Admito que achei Beauvoir à la Borde e Malovany-Chevallier um pouco mais mastigáveis do que lembrava. Isto é talvez o que você esperaria da versão integral de um texto filosófico denso. “É muito pesado”, Malovany-Chevallier avisado em Fórum de livros há três anos. “Não estamos aprimorando isso.” Em vez disso, eles foram na direção oposta, restaurando a pontuação original do original, com suas frases de uma página inteira e abundância de ponto e vírgula em lugares onde muitos leitores de inglês prefeririam um ponto final.
A prosa resultante tende a ficar presa nos dentes. O estudioso de Beauvoir, Toril Moi discorda veementemente da decisão dos tradutores de restabelecer todos os pontos e vírgulas, argumentando que isso é uma injustiça para Beauvoir: “Em francês, suas frases longas e vagamente conectadas transmitem velocidade, paixão e puro prazer em acumular suas descobertas”, ela escreve, enquanto em inglês, essas mesmas frases “parecem desconexas”. ou incoerente.”

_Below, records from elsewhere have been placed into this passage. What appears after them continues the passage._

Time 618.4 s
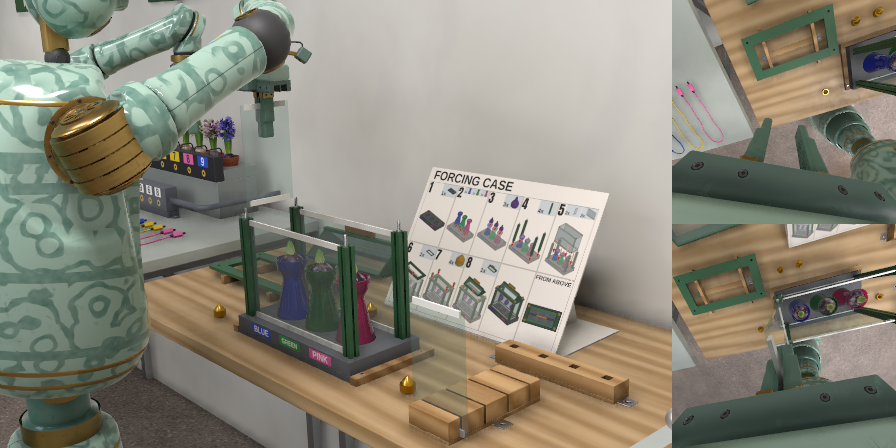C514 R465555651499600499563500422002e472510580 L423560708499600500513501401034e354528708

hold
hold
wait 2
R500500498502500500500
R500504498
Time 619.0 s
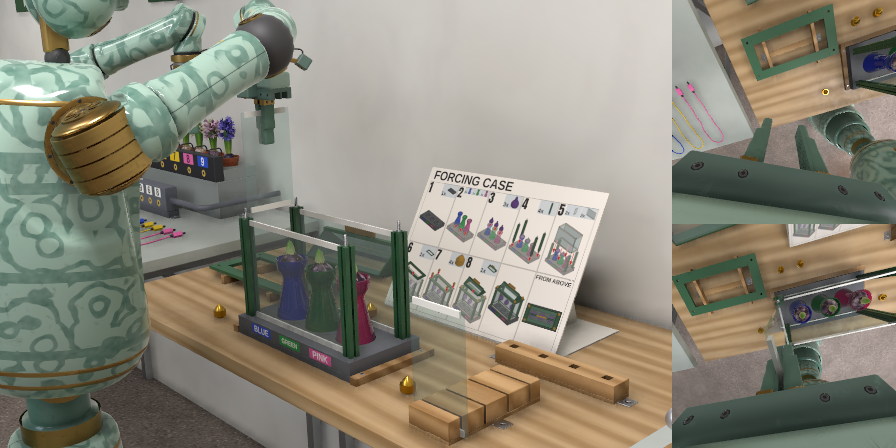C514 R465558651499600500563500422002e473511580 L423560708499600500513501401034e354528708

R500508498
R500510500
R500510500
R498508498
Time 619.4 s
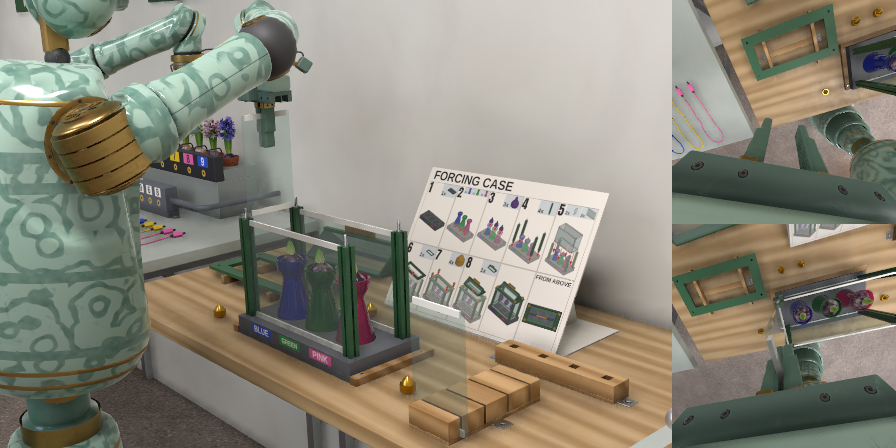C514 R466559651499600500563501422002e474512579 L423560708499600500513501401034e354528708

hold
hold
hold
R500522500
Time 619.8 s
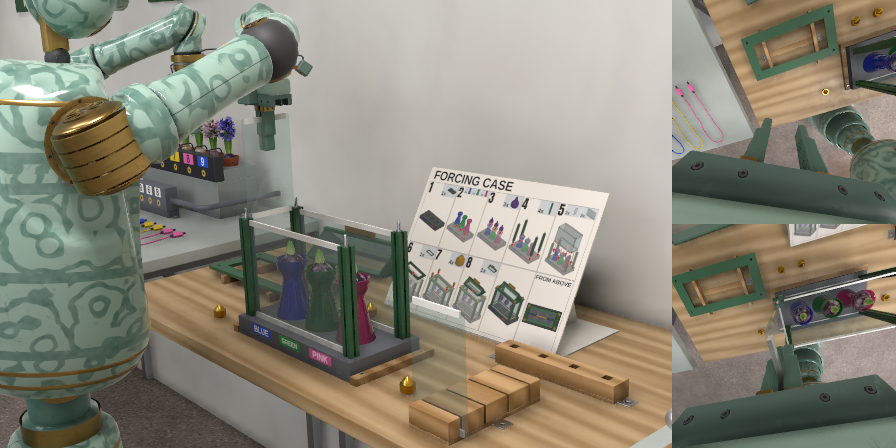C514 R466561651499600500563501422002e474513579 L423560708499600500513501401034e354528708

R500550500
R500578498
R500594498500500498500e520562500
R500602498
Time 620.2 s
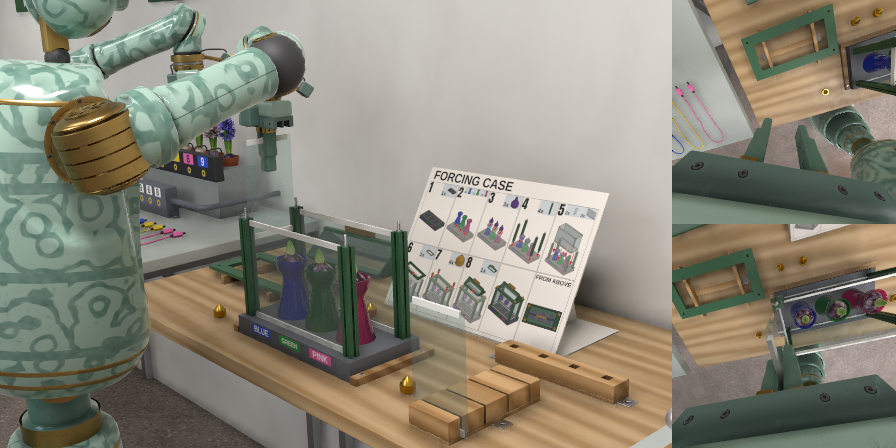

Sabemos pelo texto de Beauvoir que a mulher está sempre tomando a decisão errada; não há uma decisão certa para ela tomar. No entanto, aqui estamos agora na era do feminismo de “escolha”, confrontados com duas versões do mesmo texto clássico: a versão fiel, embora ligeiramente pesada, do presente triunfal em oposição à versão mais viva e ligeiramente simplificada de outrora. É uma escolha impossível.
Mas “The Second Sex” é um livro emocionante, ponto final. Nenhum ponto e vírgula pode atrapalhar linhas como estas:
O mesmo drama da carne e do espírito, e da finitude e da transcendência, desenrola-se em ambos os sexos; ambos estão corroídos pelo tempo, perseguidos pela morte, têm a mesma necessidade essencial um do outro; e eles podem tirar a mesma glória da sua liberdade.
Agora que temos nossa tradução fiel em mãos, é hora de rodar o filme.